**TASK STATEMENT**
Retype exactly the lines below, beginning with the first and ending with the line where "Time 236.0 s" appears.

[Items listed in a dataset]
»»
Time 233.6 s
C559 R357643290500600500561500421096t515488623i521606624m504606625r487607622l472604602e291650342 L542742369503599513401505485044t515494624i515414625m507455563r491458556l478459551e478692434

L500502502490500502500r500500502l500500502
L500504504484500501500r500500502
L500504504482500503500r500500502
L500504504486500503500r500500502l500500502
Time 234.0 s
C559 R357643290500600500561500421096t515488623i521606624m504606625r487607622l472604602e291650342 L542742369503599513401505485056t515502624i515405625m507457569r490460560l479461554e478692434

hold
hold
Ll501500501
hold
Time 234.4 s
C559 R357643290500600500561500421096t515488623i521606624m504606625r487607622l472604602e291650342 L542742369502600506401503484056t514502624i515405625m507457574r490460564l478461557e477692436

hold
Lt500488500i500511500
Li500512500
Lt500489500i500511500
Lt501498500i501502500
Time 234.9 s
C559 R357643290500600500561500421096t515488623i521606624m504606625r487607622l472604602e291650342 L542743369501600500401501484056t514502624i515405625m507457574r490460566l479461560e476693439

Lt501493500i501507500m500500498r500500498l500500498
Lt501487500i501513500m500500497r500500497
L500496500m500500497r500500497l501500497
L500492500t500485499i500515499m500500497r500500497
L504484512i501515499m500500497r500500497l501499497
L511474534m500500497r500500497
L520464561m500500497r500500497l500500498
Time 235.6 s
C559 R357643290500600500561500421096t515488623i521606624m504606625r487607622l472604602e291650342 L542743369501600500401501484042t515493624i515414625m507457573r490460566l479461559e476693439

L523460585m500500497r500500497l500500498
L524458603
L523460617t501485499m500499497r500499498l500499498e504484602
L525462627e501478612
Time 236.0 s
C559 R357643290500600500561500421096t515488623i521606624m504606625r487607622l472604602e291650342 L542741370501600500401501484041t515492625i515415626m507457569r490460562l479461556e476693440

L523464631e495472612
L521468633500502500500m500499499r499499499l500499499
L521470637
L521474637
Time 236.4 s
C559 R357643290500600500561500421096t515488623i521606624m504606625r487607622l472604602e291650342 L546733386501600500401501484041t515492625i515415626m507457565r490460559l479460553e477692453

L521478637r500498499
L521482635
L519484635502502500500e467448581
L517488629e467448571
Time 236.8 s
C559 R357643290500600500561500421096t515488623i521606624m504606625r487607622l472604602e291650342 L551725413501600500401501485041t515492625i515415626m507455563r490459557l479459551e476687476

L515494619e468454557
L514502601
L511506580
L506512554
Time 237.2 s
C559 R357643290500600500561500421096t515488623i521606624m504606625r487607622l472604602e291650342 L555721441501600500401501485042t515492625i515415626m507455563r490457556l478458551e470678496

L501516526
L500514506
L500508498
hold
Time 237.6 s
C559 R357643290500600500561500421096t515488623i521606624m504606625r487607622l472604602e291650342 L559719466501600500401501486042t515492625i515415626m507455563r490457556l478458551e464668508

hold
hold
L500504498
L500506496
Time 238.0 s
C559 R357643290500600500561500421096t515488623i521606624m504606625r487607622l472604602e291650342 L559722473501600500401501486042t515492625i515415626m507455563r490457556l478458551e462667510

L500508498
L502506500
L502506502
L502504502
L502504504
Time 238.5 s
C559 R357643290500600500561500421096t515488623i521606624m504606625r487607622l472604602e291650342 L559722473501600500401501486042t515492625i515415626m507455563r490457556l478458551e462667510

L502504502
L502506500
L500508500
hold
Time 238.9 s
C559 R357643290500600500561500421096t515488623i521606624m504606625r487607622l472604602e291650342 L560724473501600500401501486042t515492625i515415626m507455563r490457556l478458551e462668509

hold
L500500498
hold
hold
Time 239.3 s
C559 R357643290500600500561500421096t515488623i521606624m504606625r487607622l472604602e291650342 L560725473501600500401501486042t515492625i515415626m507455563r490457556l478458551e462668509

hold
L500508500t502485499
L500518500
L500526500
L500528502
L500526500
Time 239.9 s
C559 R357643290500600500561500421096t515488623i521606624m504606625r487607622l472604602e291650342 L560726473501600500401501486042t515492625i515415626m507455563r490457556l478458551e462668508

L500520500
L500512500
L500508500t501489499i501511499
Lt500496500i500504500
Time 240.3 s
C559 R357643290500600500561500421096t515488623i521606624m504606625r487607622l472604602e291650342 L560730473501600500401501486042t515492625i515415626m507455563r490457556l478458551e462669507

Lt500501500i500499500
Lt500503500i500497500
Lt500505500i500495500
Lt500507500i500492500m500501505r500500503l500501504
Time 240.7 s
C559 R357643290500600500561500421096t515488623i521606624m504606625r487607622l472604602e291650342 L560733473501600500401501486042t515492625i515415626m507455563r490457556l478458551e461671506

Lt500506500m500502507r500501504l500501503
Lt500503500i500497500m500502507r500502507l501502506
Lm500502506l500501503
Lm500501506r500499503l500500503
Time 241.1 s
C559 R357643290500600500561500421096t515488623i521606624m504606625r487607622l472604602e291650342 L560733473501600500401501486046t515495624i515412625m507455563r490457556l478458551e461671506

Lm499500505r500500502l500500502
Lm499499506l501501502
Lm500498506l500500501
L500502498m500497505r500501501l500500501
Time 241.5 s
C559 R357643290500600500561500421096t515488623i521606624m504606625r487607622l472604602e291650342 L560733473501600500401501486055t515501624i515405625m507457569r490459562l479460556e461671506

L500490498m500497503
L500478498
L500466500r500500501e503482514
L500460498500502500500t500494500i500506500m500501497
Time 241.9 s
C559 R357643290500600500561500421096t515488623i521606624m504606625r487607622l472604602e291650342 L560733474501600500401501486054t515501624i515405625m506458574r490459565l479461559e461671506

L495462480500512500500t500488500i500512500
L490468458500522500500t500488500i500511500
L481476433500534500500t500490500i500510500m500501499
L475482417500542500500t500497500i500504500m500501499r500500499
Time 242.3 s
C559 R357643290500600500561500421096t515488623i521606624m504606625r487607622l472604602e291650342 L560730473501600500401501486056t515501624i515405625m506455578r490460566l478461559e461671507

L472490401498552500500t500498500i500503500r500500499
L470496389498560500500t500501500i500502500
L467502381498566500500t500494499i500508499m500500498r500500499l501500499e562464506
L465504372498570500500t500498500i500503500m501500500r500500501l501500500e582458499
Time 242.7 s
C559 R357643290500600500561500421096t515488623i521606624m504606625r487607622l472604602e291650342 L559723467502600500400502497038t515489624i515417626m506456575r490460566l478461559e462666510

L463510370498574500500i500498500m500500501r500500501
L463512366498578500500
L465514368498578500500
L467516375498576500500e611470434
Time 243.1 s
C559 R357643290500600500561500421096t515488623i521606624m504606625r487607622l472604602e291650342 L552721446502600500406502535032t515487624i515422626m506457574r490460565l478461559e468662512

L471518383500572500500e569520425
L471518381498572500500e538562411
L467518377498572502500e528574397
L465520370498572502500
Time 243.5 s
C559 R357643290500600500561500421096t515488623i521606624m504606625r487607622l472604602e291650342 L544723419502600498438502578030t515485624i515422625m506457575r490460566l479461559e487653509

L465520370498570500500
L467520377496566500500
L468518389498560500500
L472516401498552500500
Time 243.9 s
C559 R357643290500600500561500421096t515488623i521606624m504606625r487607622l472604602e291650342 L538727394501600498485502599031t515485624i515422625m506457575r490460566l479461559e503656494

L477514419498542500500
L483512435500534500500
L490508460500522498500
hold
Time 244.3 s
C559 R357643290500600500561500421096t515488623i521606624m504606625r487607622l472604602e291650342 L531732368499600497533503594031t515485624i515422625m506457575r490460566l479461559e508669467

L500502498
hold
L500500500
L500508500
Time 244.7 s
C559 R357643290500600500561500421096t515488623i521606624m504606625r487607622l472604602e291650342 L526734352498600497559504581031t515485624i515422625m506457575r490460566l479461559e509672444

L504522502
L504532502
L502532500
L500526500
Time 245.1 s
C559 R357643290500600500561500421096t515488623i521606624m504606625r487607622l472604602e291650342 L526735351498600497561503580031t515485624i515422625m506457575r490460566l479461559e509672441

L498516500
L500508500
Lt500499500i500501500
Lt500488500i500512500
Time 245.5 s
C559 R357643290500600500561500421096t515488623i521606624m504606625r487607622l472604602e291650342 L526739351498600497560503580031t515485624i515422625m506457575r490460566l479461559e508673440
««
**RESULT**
Time 233.6 s
C559 R357643290500600500561500421096t515488623i521606624m504606625r487607622l472604602e291650342 L542742369503599513401505485044t515494624i515414625m507455563r491458556l478459551e478692434

L500502502490500502500r500500502l500500502
L500504504484500501500r500500502
L500504504482500503500r500500502
L500504504486500503500r500500502l500500502
Time 234.0 s
C559 R357643290500600500561500421096t515488623i521606624m504606625r487607622l472604602e291650342 L542742369503599513401505485056t515502624i515405625m507457569r490460560l479461554e478692434

hold
hold
Ll501500501
hold
Time 234.4 s
C559 R357643290500600500561500421096t515488623i521606624m504606625r487607622l472604602e291650342 L542742369502600506401503484056t514502624i515405625m507457574r490460564l478461557e477692436

hold
Lt500488500i500511500
Li500512500
Lt500489500i500511500
Lt501498500i501502500
Time 234.9 s
C559 R357643290500600500561500421096t515488623i521606624m504606625r487607622l472604602e291650342 L542743369501600500401501484056t514502624i515405625m507457574r490460566l479461560e476693439

Lt501493500i501507500m500500498r500500498l500500498
Lt501487500i501513500m500500497r500500497
L500496500m500500497r500500497l501500497
L500492500t500485499i500515499m500500497r500500497
L504484512i501515499m500500497r500500497l501499497
L511474534m500500497r500500497
L520464561m500500497r500500497l500500498
Time 235.6 s
C559 R357643290500600500561500421096t515488623i521606624m504606625r487607622l472604602e291650342 L542743369501600500401501484042t515493624i515414625m507457573r490460566l479461559e476693439

L523460585m500500497r500500497l500500498
L524458603
L523460617t501485499m500499497r500499498l500499498e504484602
L525462627e501478612
Time 236.0 s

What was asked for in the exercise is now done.